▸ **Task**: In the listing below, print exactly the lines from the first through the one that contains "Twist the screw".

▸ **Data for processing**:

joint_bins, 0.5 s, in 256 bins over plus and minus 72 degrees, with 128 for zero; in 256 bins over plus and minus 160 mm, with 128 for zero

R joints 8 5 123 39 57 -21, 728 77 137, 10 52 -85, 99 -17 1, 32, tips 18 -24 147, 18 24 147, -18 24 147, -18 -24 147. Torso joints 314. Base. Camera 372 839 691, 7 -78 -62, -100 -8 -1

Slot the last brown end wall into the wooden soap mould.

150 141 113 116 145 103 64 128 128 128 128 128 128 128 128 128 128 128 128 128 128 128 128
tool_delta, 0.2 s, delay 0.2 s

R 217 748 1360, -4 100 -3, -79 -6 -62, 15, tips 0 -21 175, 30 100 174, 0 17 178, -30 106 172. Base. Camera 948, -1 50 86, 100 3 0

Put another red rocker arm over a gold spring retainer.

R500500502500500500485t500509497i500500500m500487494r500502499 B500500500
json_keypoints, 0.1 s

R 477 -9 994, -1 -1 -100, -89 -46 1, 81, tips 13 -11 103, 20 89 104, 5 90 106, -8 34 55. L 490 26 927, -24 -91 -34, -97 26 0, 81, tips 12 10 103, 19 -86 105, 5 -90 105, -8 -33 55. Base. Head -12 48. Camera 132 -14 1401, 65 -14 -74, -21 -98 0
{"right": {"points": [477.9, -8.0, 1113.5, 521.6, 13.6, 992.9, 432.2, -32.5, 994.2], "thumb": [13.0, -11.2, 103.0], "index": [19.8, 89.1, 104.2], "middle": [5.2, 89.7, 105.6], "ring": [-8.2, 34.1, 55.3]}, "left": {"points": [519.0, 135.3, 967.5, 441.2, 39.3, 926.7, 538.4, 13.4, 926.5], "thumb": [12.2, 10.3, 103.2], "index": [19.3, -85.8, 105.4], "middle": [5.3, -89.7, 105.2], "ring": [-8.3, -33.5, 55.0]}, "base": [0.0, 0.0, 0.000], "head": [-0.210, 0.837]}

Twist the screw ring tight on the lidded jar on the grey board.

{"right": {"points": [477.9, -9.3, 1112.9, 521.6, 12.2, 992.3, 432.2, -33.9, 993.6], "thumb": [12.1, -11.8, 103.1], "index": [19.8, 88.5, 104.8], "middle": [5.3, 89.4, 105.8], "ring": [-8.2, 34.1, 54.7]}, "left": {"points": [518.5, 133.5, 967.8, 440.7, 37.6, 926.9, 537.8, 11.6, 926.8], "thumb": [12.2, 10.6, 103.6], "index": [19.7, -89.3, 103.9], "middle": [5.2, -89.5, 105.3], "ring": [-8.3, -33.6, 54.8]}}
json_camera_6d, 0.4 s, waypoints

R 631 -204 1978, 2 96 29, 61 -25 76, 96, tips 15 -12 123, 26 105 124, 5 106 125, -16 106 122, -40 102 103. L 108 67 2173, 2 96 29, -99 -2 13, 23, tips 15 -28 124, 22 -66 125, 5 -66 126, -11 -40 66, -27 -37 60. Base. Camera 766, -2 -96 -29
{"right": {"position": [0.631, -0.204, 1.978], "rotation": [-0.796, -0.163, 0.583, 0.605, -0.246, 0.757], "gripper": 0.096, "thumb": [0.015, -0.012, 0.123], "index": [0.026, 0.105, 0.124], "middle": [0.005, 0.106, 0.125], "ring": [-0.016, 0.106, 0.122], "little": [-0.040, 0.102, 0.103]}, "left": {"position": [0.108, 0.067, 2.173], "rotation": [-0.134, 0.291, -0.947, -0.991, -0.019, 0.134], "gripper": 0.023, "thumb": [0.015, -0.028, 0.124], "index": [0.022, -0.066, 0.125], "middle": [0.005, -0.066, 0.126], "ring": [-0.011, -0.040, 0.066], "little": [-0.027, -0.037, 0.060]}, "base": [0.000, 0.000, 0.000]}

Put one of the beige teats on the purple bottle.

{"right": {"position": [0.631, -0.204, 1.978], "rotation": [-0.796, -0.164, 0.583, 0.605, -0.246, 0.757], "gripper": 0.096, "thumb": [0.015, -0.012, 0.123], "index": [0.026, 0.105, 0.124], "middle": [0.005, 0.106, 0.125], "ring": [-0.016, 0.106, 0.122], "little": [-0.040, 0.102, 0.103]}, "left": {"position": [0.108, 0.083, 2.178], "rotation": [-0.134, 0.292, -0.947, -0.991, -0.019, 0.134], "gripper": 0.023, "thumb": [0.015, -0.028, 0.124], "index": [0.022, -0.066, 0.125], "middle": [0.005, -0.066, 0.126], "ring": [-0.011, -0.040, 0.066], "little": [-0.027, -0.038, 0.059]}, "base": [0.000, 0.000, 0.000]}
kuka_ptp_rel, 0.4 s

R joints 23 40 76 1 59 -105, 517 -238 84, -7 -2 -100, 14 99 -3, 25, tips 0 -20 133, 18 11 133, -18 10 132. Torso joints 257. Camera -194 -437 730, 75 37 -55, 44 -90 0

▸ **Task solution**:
joint_bins, 0.5 s, in 256 bins over plus and minus 72 degrees, with 128 for zero; in 256 bins over plus and minus 160 mm, with 128 for zero

R joints 8 5 123 39 57 -21, 728 77 137, 10 52 -85, 99 -17 1, 32, tips 18 -24 147, 18 24 147, -18 24 147, -18 -24 147. Torso joints 314. Base. Camera 372 839 691, 7 -78 -62, -100 -8 -1

Slot the last brown end wall into the wooden soap mould.

150 141 113 116 145 103 64 128 128 128 128 128 128 128 128 128 128 128 128 128 128 128 128
tool_delta, 0.2 s, delay 0.2 s

R 217 748 1360, -4 100 -3, -79 -6 -62, 15, tips 0 -21 175, 30 100 174, 0 17 178, -30 106 172. Base. Camera 948, -1 50 86, 100 3 0

Put another red rocker arm over a gold spring retainer.

R500500502500500500485t500509497i500500500m500487494r500502499 B500500500
json_keypoints, 0.1 s

R 477 -9 994, -1 -1 -100, -89 -46 1, 81, tips 13 -11 103, 20 89 104, 5 90 106, -8 34 55. L 490 26 927, -24 -91 -34, -97 26 0, 81, tips 12 10 103, 19 -86 105, 5 -90 105, -8 -33 55. Base. Head -12 48. Camera 132 -14 1401, 65 -14 -74, -21 -98 0
{"right": {"points": [477.9, -8.0, 1113.5, 521.6, 13.6, 992.9, 432.2, -32.5, 994.2], "thumb": [13.0, -11.2, 103.0], "index": [19.8, 89.1, 104.2], "middle": [5.2, 89.7, 105.6], "ring": [-8.2, 34.1, 55.3]}, "left": {"points": [519.0, 135.3, 967.5, 441.2, 39.3, 926.7, 538.4, 13.4, 926.5], "thumb": [12.2, 10.3, 103.2], "index": [19.3, -85.8, 105.4], "middle": [5.3, -89.7, 105.2], "ring": [-8.3, -33.5, 55.0]}, "base": [0.0, 0.0, 0.000], "head": [-0.210, 0.837]}

Twist the screw ring tight on the lidded jar on the grey board.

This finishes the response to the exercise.